Career: Sans The Manual

2011 October 25
by Grace Boyle

My post-collegiate career consists of online startups, entrepreneurs, social media, community building, expanding users and marketing.

Recently, I was thinking that the two jobs, since graduating, both were brand new positions. When I jumped into them no one had had this position before. There was no path for me to follow. No manual. Little-to-no guidance. A crash and burn or wildly succeed option.

I think with our generation, the expansion of new kinds of marketing, and new fields that this type of job option is more viable than ever. Also, if you opt for a new company, there’s a lot of paving and paths to be created, period.

So many of my good friends started new jobs this year. I’m not sure what was in the stars, but I was fascinated in learning how these positions challenged each of us and what was involved (structure-no structure, etc.)

At my current position, I didn’t have an official job application process – I didn’t even see the job description upon accepting the job over beers. However, since I help run our company blog I noticed part of the job description they had posted on the blog (after I started) and this last paragraph stood out to me:

More than anything, this job requires a desire to achieve and a desire to make things happen. Start-ups are exciting because you create a business from nothing, and as we grow our sales & marketing operation, this job will be in the center of that action.
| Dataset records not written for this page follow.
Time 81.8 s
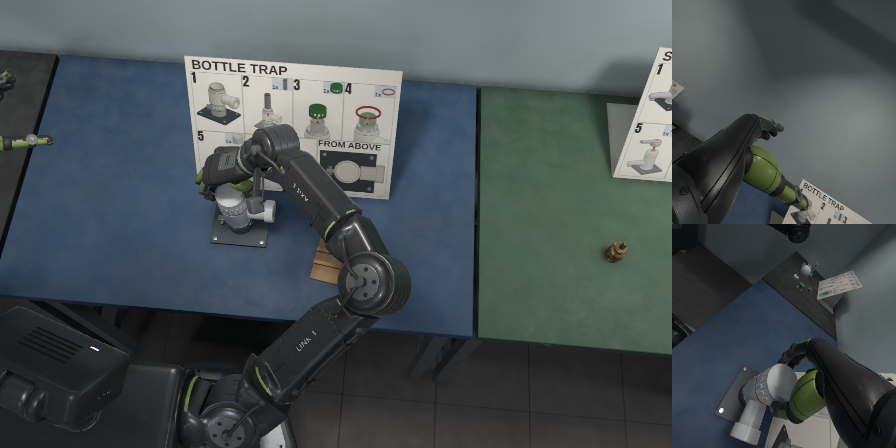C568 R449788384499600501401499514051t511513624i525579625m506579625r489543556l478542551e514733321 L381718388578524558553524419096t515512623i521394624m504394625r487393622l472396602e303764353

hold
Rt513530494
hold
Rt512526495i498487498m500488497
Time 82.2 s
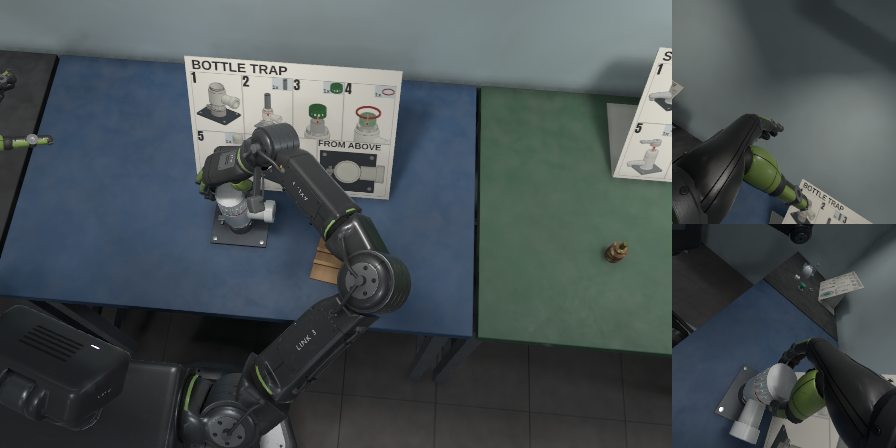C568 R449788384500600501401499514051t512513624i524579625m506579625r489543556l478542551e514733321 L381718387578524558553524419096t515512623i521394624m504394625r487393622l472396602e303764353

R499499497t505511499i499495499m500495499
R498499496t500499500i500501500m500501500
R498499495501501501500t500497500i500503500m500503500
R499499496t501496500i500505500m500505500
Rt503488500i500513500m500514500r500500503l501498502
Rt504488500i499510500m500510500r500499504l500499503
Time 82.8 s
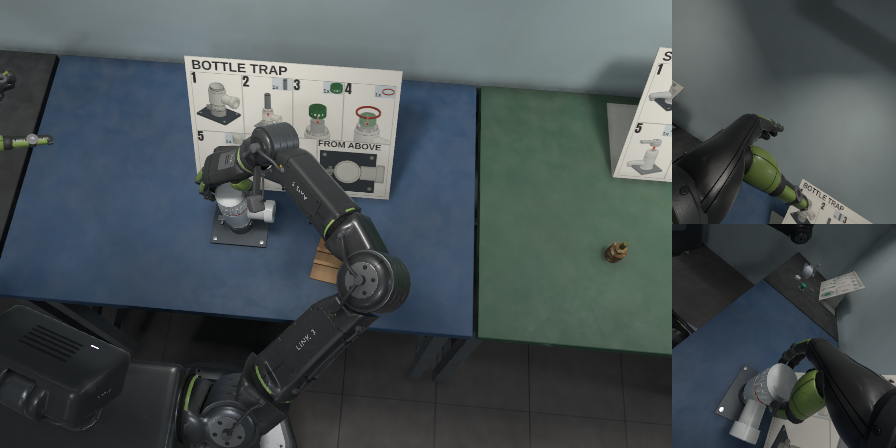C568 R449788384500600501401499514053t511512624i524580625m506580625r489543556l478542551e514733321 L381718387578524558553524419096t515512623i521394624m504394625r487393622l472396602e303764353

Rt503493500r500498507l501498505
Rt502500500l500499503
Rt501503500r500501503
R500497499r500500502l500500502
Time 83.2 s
At the same time, there will be no employment manual to assist you; you have to be comfortable to enjoy figuring out challenges on your own and the thrill of having carved your own path of success every day. We measure our success by how many customers and how much revenue we earn; you must have a strong desire to personally push those metrics forward.

I mean, my second day on the job I was on a sales call with a customer. By myself.

I believe these jobs are the ones that challenge us. Sam Davidson wrote recently, “you won’t grow until you stretch.”

I find myself frustrated sometimes and wish I could reference someone that did it before me, what they built, their answers, their steps…but I also step back and realize, that this is the kind of position I’m thriving in. 

I’ve realized these things in the sans-manual, sans-training job world that:

  • You create your own questions and subsequent answers
  • You thrive in quicksand-situations and think on your feet
  • You can make decisions that you know benefit the company
  • You know what you don’t know
  • You learn to exercise faith and ride the risk wave with eloquence
  • You make it easier for those who come in after you, as you build your own manual, how-to’s and guidance (they will appreciate you so much)
  • You are a sponge; learning is unlimited
  • You know when to ask for help and when to lean on mentors (KEY POINT HERE)

What else do you think? Have you ever started a position OR a business where you were creating your own path?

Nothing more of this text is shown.